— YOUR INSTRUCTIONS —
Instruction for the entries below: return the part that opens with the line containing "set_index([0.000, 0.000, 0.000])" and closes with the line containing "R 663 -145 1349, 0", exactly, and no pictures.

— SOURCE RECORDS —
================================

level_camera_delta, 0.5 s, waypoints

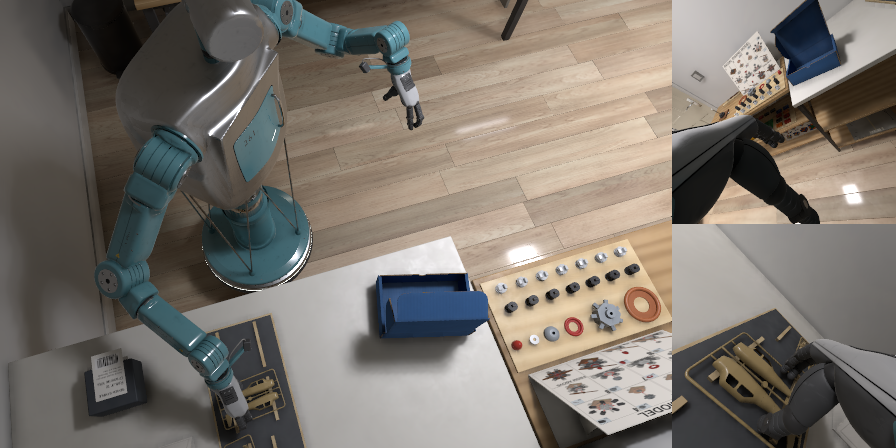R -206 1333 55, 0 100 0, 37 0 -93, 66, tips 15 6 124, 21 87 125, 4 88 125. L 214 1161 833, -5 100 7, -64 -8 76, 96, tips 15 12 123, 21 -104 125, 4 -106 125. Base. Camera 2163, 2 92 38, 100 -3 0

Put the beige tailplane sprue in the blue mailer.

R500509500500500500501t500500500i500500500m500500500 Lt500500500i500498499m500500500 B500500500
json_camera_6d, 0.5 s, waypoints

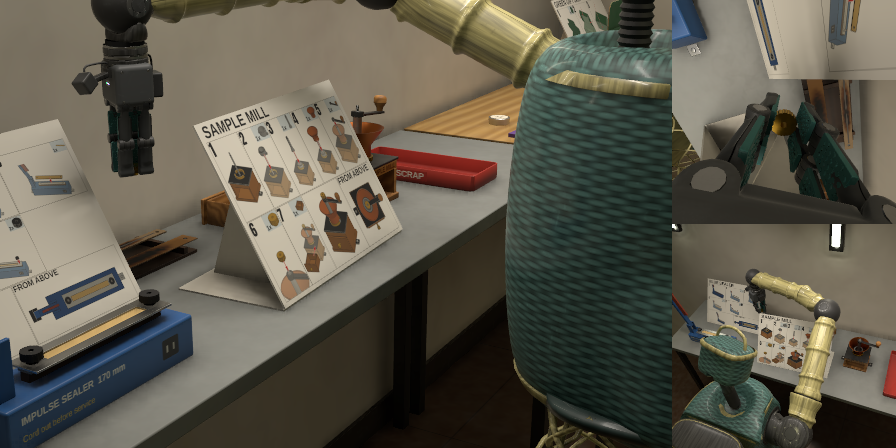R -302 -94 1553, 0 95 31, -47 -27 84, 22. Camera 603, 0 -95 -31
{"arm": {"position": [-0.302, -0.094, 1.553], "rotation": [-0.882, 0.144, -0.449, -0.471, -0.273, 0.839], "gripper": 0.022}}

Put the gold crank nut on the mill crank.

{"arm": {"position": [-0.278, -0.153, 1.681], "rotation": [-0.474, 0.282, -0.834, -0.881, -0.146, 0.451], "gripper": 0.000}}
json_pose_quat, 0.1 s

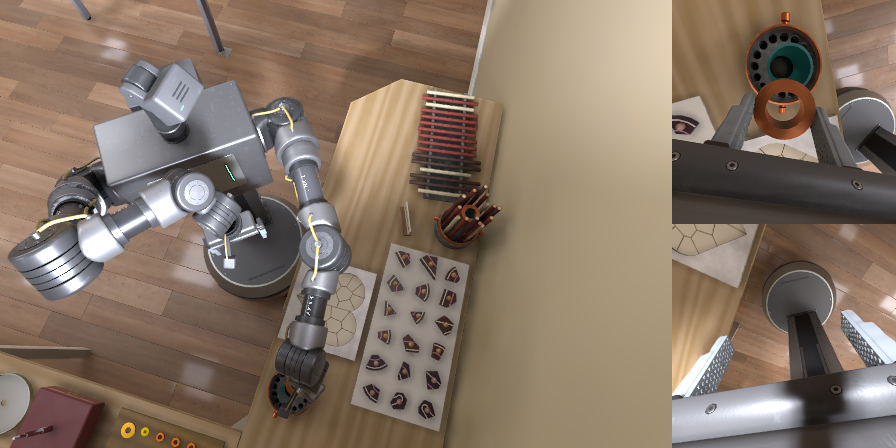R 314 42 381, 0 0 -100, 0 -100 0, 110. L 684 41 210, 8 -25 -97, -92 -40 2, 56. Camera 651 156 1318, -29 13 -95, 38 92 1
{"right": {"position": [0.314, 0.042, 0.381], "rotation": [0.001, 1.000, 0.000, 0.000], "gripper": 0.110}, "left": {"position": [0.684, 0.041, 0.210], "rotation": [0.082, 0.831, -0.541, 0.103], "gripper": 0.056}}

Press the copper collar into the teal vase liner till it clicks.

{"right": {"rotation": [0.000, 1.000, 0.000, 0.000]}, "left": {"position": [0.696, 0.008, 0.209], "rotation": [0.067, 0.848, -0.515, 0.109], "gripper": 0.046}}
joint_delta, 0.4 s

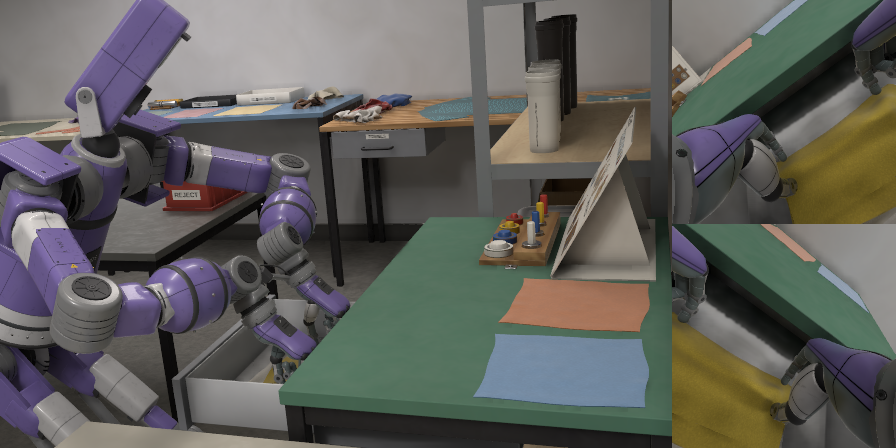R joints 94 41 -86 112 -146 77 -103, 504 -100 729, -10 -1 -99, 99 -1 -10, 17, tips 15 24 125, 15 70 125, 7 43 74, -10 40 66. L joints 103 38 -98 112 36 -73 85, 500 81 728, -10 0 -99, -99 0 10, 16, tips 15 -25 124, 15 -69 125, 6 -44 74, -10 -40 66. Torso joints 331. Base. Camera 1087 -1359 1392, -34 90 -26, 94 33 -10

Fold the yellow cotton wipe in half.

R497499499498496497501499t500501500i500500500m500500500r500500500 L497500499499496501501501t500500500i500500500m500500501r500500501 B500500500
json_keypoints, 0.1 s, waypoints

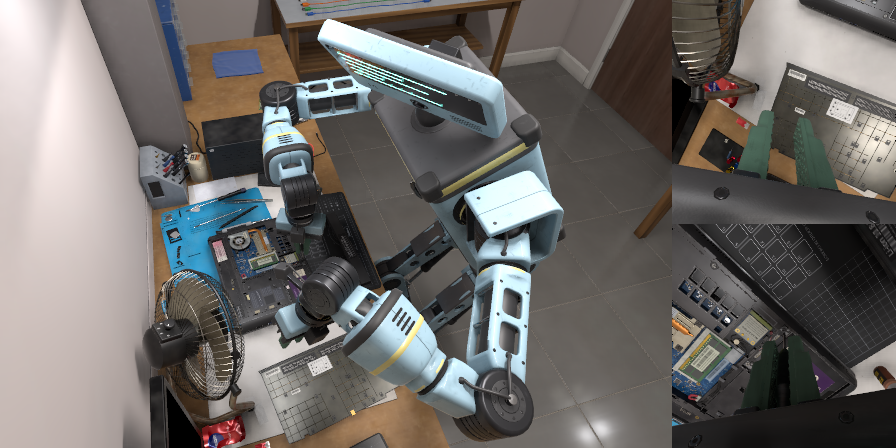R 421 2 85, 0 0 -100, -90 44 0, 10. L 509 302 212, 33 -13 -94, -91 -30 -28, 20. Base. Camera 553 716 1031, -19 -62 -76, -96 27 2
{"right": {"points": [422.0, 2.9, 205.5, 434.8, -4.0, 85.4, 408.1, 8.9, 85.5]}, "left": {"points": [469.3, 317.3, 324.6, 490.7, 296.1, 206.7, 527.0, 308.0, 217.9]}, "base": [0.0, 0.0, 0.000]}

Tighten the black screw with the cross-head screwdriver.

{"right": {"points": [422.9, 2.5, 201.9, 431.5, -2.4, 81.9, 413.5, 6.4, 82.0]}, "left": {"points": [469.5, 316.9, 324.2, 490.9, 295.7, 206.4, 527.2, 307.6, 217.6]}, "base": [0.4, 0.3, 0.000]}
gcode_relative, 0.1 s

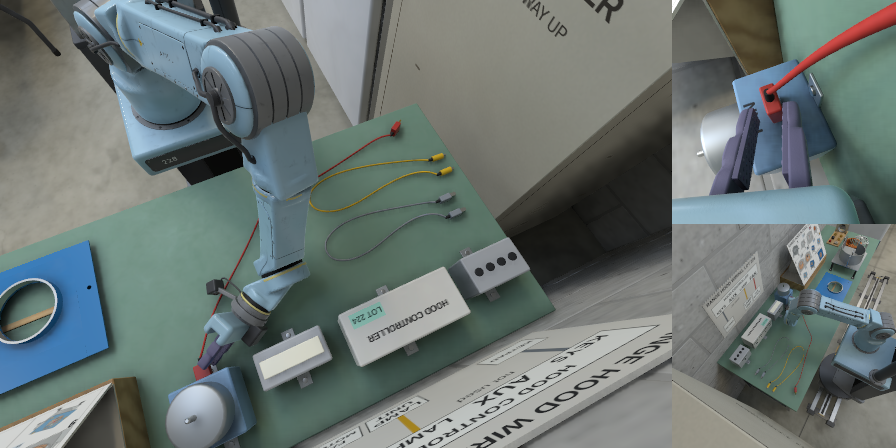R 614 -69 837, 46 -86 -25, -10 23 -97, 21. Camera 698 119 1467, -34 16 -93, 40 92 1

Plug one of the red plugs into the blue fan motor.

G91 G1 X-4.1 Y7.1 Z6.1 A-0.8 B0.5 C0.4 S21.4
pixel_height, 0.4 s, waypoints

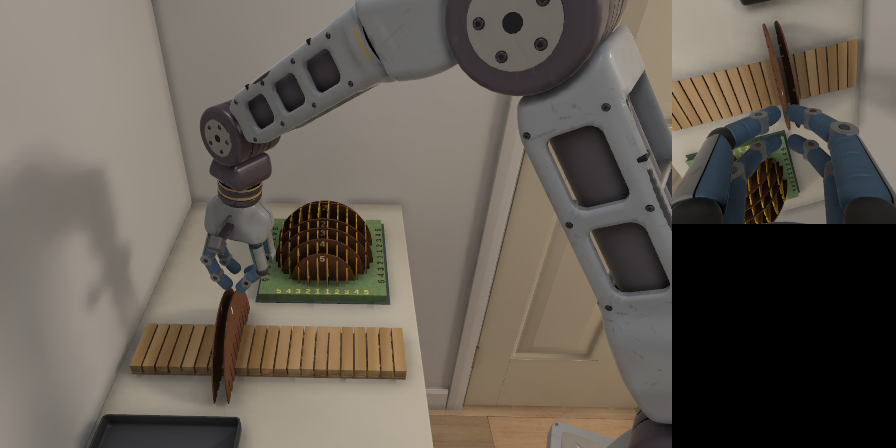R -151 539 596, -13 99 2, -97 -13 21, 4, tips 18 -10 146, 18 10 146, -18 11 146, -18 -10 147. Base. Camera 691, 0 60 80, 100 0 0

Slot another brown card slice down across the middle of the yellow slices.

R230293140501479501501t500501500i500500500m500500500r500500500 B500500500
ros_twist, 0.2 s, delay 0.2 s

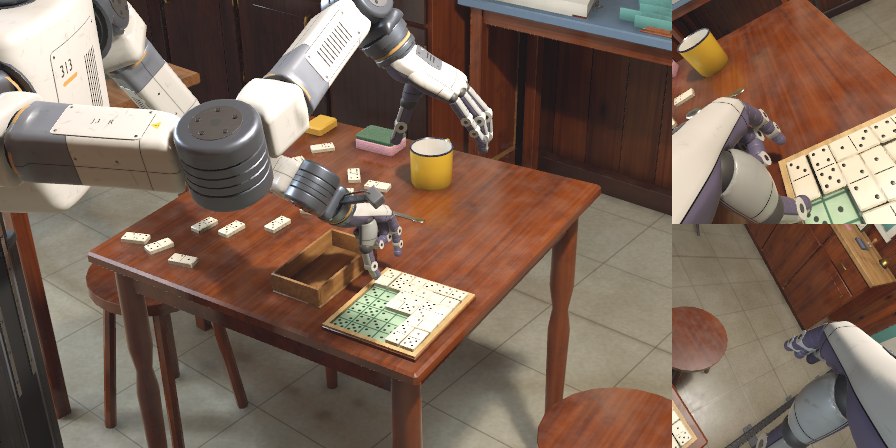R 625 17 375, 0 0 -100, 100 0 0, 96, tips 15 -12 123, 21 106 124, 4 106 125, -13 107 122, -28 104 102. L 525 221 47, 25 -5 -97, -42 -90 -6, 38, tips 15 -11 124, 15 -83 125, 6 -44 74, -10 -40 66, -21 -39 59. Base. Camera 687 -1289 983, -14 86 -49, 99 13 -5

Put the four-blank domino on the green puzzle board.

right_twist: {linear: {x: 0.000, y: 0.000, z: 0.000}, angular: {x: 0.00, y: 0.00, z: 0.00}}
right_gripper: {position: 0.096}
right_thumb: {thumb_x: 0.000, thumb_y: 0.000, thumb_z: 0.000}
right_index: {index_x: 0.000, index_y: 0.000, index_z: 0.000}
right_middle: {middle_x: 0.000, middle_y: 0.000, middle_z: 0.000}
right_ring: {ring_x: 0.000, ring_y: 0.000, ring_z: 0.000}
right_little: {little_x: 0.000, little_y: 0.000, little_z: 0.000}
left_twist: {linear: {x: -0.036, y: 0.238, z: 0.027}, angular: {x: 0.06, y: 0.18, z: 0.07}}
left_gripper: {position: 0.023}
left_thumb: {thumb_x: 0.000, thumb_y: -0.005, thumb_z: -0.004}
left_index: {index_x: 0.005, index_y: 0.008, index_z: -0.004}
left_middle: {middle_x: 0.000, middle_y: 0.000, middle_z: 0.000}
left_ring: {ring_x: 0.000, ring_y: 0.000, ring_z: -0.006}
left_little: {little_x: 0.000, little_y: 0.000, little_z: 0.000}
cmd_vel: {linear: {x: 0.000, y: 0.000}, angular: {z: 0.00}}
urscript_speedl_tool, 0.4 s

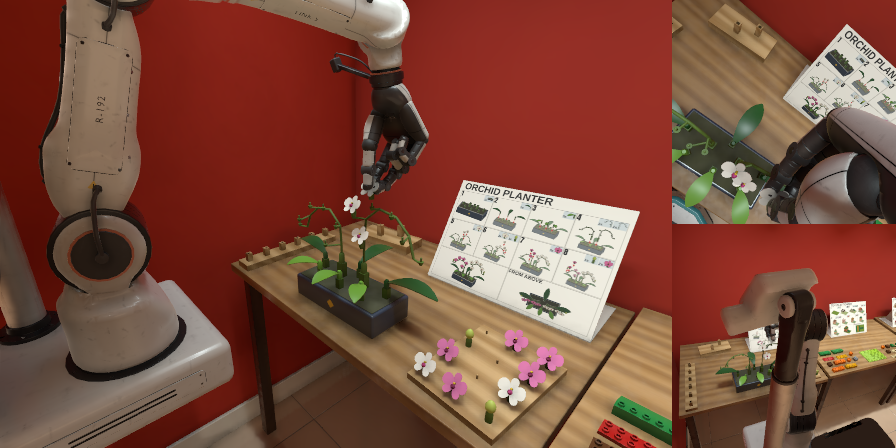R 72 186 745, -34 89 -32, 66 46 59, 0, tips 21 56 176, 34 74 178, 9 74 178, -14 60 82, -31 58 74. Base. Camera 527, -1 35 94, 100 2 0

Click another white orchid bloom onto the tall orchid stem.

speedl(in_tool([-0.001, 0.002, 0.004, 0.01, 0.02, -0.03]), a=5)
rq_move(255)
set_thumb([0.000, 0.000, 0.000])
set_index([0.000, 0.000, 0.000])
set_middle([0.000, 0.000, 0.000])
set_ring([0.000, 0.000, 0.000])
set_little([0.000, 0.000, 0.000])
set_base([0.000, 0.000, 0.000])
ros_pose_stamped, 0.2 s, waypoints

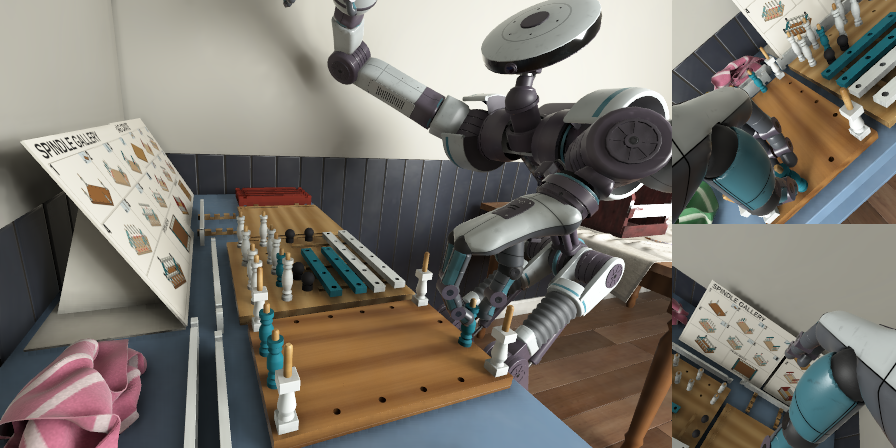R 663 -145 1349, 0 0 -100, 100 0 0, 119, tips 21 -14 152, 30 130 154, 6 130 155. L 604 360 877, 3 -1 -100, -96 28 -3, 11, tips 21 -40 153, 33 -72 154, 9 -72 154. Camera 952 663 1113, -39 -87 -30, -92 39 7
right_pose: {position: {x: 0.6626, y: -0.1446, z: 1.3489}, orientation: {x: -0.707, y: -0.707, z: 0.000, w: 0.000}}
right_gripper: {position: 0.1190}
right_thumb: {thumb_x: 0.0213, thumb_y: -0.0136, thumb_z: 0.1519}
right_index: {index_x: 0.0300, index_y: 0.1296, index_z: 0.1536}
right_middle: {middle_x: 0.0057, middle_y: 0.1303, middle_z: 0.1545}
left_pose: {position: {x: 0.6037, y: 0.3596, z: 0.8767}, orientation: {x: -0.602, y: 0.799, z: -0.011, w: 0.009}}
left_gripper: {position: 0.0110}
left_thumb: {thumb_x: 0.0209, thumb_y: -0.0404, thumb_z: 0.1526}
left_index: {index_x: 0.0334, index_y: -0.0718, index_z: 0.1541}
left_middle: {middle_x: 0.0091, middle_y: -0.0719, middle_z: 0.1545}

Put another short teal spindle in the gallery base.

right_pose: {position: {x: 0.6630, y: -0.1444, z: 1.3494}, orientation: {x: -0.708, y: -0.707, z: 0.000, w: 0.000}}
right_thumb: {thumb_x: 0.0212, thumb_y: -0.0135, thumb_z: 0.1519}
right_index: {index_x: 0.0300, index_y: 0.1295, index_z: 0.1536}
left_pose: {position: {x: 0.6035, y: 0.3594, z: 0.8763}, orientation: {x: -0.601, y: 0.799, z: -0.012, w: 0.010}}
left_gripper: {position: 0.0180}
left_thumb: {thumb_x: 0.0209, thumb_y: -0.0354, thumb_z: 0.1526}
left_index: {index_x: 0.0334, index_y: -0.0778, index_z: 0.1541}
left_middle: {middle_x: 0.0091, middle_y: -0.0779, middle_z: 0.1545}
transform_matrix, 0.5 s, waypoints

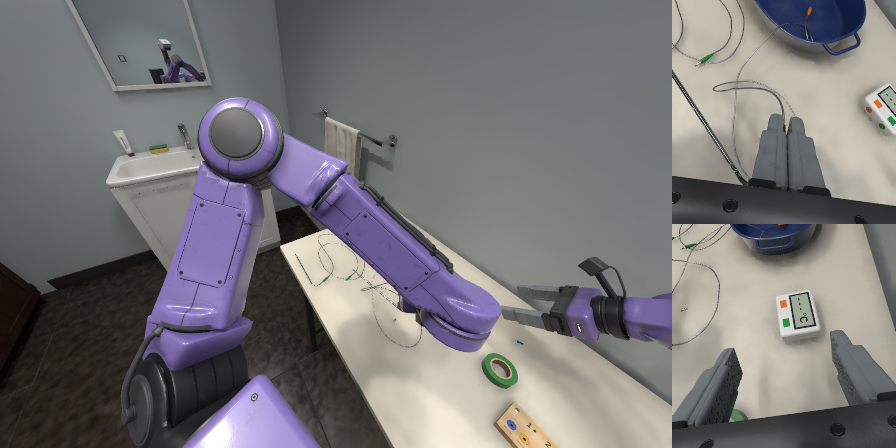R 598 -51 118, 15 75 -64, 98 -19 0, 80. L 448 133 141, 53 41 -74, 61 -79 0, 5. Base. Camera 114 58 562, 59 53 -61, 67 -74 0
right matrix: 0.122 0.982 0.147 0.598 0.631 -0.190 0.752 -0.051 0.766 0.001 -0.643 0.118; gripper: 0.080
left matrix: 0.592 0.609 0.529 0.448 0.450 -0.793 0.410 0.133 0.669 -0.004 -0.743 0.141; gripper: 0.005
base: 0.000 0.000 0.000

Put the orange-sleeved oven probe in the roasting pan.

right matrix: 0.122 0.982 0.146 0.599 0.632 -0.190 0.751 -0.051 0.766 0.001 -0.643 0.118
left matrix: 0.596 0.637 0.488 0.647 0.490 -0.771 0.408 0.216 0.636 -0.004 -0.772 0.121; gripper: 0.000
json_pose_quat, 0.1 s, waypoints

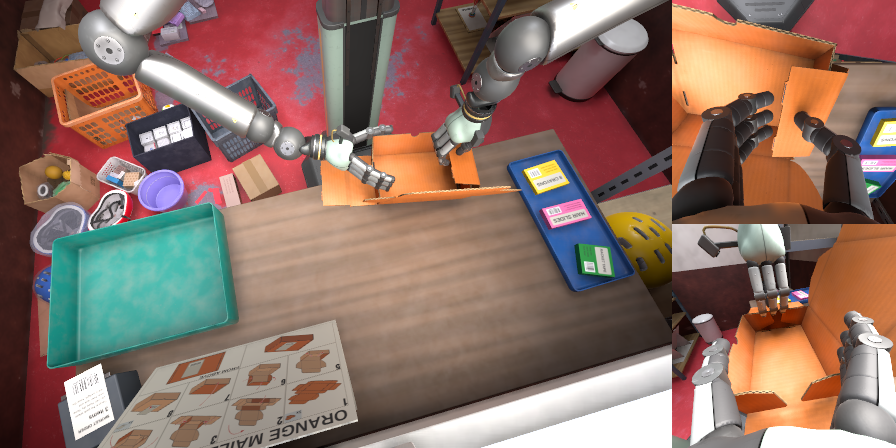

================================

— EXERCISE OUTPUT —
set_index([0.000, 0.000, 0.000])
set_middle([0.000, 0.000, 0.000])
set_ring([0.000, 0.000, 0.000])
set_little([0.000, 0.000, 0.000])
set_base([0.000, 0.000, 0.000])
ros_pose_stamped, 0.2 s, waypoints

R 663 -145 1349, 0 0 -100, 100 0 0, 119, tips 21 -14 152, 30 130 154, 6 130 155. L 604 360 877, 3 -1 -100, -96 28 -3, 11, tips 21 -40 153, 33 -72 154, 9 -72 154. Camera 952 663 1113, -39 -87 -30, -92 39 7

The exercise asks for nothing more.